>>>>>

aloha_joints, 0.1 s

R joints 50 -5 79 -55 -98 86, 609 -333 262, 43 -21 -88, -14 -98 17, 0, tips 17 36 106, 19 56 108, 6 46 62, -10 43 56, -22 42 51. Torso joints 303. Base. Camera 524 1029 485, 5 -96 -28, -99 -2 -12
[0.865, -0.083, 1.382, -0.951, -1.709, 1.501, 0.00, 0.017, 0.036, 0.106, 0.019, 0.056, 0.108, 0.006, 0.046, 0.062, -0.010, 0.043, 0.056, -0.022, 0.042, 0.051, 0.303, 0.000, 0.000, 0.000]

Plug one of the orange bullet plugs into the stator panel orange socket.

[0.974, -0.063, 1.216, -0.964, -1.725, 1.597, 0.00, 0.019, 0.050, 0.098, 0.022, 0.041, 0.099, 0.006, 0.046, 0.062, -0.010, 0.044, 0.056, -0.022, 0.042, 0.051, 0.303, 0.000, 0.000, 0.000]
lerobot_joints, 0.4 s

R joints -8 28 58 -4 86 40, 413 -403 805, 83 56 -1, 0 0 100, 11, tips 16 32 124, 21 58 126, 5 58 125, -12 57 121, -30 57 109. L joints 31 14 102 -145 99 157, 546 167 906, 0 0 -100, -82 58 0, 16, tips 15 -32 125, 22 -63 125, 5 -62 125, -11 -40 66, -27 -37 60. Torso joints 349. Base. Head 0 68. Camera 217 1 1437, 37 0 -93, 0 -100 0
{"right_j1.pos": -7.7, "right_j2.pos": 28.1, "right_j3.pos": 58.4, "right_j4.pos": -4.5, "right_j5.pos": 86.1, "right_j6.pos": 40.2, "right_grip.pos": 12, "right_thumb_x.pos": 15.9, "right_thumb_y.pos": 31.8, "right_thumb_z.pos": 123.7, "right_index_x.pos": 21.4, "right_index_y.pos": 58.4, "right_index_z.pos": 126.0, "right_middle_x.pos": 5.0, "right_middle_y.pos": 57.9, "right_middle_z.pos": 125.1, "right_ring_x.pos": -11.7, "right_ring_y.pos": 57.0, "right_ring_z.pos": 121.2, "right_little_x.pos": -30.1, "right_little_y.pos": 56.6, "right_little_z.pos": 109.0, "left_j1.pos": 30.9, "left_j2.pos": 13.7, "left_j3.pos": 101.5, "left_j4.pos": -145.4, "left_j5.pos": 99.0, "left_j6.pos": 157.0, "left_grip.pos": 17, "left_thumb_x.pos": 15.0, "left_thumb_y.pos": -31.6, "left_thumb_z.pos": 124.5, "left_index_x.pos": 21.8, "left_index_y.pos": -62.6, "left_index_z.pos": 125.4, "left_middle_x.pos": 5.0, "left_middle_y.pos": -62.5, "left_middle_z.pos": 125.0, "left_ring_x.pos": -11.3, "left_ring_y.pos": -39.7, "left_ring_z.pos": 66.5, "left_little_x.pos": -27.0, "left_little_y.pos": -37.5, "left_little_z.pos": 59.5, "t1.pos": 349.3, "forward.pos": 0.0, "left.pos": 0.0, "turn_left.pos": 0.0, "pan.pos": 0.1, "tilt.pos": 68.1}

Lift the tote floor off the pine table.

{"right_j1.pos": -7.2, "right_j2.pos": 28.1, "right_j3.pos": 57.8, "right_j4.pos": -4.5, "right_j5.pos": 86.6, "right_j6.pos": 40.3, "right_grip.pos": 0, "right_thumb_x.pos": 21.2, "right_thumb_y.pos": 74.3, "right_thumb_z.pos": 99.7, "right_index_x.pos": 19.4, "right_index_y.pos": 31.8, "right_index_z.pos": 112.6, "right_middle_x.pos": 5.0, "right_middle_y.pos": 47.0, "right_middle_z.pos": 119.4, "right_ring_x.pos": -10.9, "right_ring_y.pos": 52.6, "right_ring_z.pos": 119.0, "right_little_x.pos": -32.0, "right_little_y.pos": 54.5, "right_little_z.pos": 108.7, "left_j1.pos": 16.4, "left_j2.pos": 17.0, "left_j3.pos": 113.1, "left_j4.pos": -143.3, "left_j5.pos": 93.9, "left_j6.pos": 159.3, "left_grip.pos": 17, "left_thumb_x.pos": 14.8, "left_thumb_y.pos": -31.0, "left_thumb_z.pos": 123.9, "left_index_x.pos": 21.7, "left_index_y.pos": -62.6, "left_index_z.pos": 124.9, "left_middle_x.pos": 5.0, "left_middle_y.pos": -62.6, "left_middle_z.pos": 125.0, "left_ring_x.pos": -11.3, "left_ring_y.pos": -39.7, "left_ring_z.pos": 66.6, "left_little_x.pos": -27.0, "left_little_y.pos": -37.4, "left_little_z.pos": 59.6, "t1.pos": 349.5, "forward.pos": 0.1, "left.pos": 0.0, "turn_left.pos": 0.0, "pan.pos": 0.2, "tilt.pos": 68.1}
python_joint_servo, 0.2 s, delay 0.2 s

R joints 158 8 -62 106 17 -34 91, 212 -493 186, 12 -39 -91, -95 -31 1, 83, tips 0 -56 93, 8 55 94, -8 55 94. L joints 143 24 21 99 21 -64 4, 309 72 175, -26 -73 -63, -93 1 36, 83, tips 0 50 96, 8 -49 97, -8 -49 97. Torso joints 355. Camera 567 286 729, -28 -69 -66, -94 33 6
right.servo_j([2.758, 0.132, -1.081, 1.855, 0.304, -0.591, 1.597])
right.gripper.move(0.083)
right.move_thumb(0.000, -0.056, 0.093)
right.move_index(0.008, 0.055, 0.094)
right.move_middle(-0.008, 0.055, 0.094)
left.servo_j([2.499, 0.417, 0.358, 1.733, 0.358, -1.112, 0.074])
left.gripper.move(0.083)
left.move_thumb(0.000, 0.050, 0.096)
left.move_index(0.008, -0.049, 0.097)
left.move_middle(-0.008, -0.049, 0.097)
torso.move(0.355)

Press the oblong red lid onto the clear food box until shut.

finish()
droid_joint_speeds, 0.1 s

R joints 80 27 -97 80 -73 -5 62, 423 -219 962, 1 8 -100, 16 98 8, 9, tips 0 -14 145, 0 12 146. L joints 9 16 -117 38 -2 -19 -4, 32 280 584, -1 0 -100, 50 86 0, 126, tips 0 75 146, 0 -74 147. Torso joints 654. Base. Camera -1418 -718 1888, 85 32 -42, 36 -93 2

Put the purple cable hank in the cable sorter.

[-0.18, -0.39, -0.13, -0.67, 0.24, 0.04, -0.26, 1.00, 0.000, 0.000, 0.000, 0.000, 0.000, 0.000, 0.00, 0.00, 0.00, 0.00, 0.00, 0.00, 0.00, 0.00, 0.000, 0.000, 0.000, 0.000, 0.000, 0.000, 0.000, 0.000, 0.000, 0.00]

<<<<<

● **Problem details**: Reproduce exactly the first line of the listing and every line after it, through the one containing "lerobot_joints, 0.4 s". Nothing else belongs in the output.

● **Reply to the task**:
aloha_joints, 0.1 s

R joints 50 -5 79 -55 -98 86, 609 -333 262, 43 -21 -88, -14 -98 17, 0, tips 17 36 106, 19 56 108, 6 46 62, -10 43 56, -22 42 51. Torso joints 303. Base. Camera 524 1029 485, 5 -96 -28, -99 -2 -12
[0.865, -0.083, 1.382, -0.951, -1.709, 1.501, 0.00, 0.017, 0.036, 0.106, 0.019, 0.056, 0.108, 0.006, 0.046, 0.062, -0.010, 0.043, 0.056, -0.022, 0.042, 0.051, 0.303, 0.000, 0.000, 0.000]

Plug one of the orange bullet plugs into the stator panel orange socket.

[0.974, -0.063, 1.216, -0.964, -1.725, 1.597, 0.00, 0.019, 0.050, 0.098, 0.022, 0.041, 0.099, 0.006, 0.046, 0.062, -0.010, 0.044, 0.056, -0.022, 0.042, 0.051, 0.303, 0.000, 0.000, 0.000]
lerobot_joints, 0.4 s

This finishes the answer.